Il primo LP “The Viper Slithers in the Ashes of What Remains” (2014) segna l’inizio di un nuovo corso in cui il progressivo appesantimento delle sonorità va di pari passo con la crescente complessità delle strutture compositive. Nel 2017, con “Backwater”, il combo compie la transizione definitiva al Funeral Doom: i brani evidenziano notevoli profondità e stratificazione grazie – soprattutto – all’inserimento di una un’altra chitarra (di cui si occupa Giovanni). Con questo disco, uscito per la canadese Profound Lore Records (etichetta di primo piano in ambito Doom, Sludge, Black e Post Metal), i Fuoco Fatuo entrano di diritto nell’underground estremo internazionale, coronando questo ingresso con un’esibizione al Roadburn Festival 2018.
Negli ultimi anni si sono verificati alcuni avvicendamenti in seno alla line-up: Giovanni Piazza è passato a occuparsi esclusivamente della sei corde, lasciando il basso dapprima ad Andrea Collaro e poi a Nicolò Brambilla, e Davide Bacchetta è subentrato dietro alle pelli a Fabrizio Moalli (ora negli Hadit, altra interessante realtà varesina). Questa rinnovata formazione ha pubblicato a inizio aprile, sempre via Profound Lore Records, il terzo full lenght Obsidian Katabasis: un annichilente e consumante vortice oscuro, alla cui definizione sonora opprimente e cavernosa hanno contribuito il mixing Nick Giagkoudakis (che ha già collaborato alla registrazione di “Backwater”) e il mastering di Greg Chandler (voce e chitarra degli Esoteric).

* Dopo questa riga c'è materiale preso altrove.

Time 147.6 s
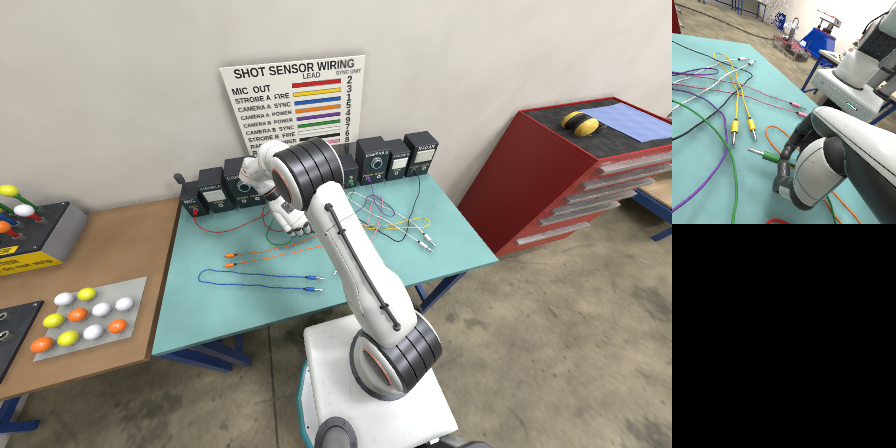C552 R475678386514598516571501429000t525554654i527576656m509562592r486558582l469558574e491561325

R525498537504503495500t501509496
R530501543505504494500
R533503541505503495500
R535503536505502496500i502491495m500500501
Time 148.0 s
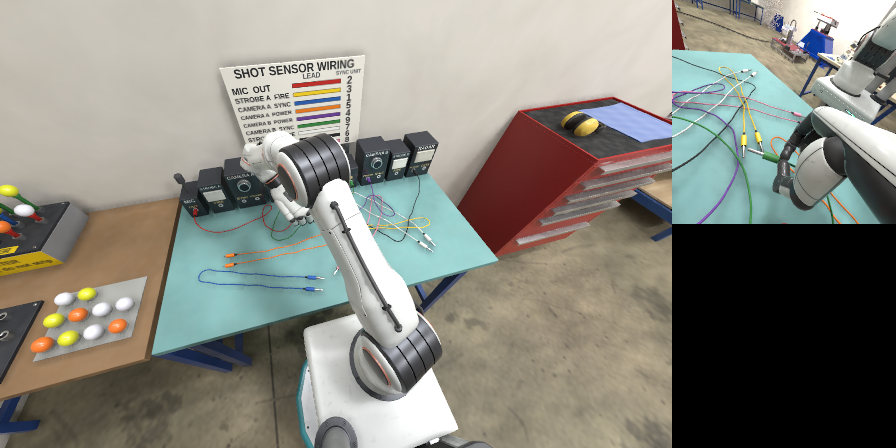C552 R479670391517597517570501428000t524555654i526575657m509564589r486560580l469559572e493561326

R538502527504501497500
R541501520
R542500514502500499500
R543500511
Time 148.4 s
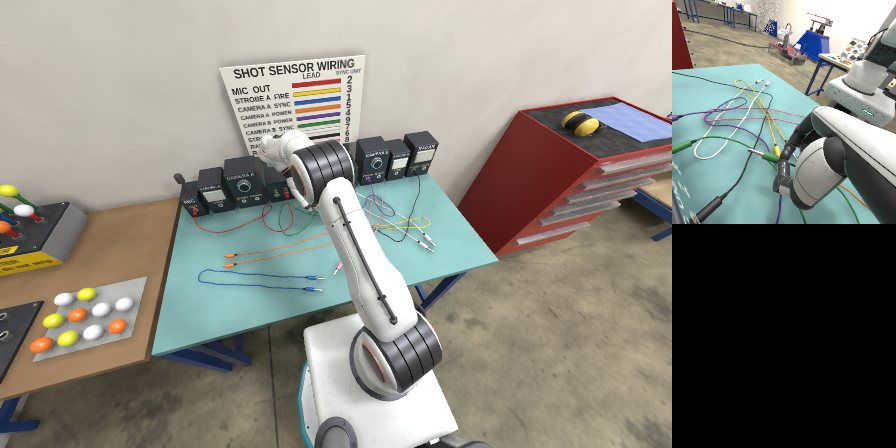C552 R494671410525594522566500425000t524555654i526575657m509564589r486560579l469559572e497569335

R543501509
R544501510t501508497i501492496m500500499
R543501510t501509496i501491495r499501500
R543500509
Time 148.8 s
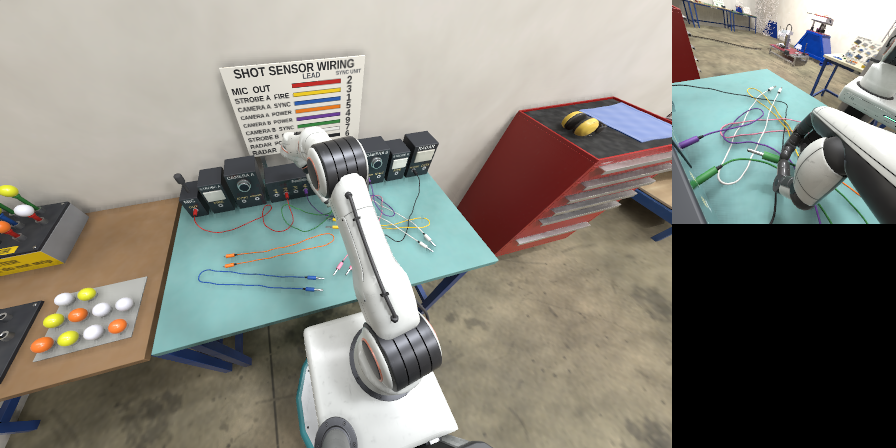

“Obsidian Katabasis” è aperto dagli oltre 13 minuti di “Obsidian Bulwark (Creation of the Absurd)”, che si distingue per il peculiare approccio al Funeral Doom: la prima parte – in cui sono riconoscibili derive Black e Death – è trainata da un riff portante di grande effetto, mentre la seconda assume connotazioni atmosferiche nonostante la pesantezza cacofonica e i profondi growl. “I” è un passaggio strumentale lento ed oscuro che, risultando più lineare della opener, concede una tregua emotiva prima di “Thresholds of Nonexistence Through Eerie”. Con questa traccia, che supera i 15 minuti, si entra in territorio tipicamente Funeral Doom, in cui alla voce d’oltretomba fanno da contraltare musicalità non prive di una certa (nera) melodia e richiami sinfonici. Anche questo brano evidenzia un’interpretazione molto personale del genere, come emerge chiaramente nella seconda sezione che si sviluppa in modo non lineare tra cambi di tempo e di registri vocali, con un incedere in qualche modo progressivo, inteso come tendenza alla continua evoluzione del suono, che chiama in causa gli australiani Portal.
“II” è un altro interludio strumentale che prepara il terreno per i 17 minuti di “Psychoactive Katabasis”. Alla parte iniziale davvero heavy, contraddistinta da una lenta andatura intervallata da improvvisi crescendo di ritmo e intensità, ne segue una maggiormente incline alla melodia che si evolve poi in un avvicendamento tra rallentamenti mortiferi e rasoiate estreme. Il disco si chiude sulle note di “III”, in cui il dialogo tra un arpeggio malinconico e una chitarra solista ai limiti del Drone dipinge lande di incantevole desolazione.
“Obsidian Katabasis” sorprende per la sua capacità di creare mood atmosferici e meditativi mediante l’utilizzo di sonorità estreme e intransigenti. Con questo album, di una pesantezza impressionante, ma mai fine a se stessa, i Fuoco Fatuo consolidano ulteriormente la loro posizione nel panorama estremo internazionale. Non c’era modo migliore per celebrare il primo decennale di attività.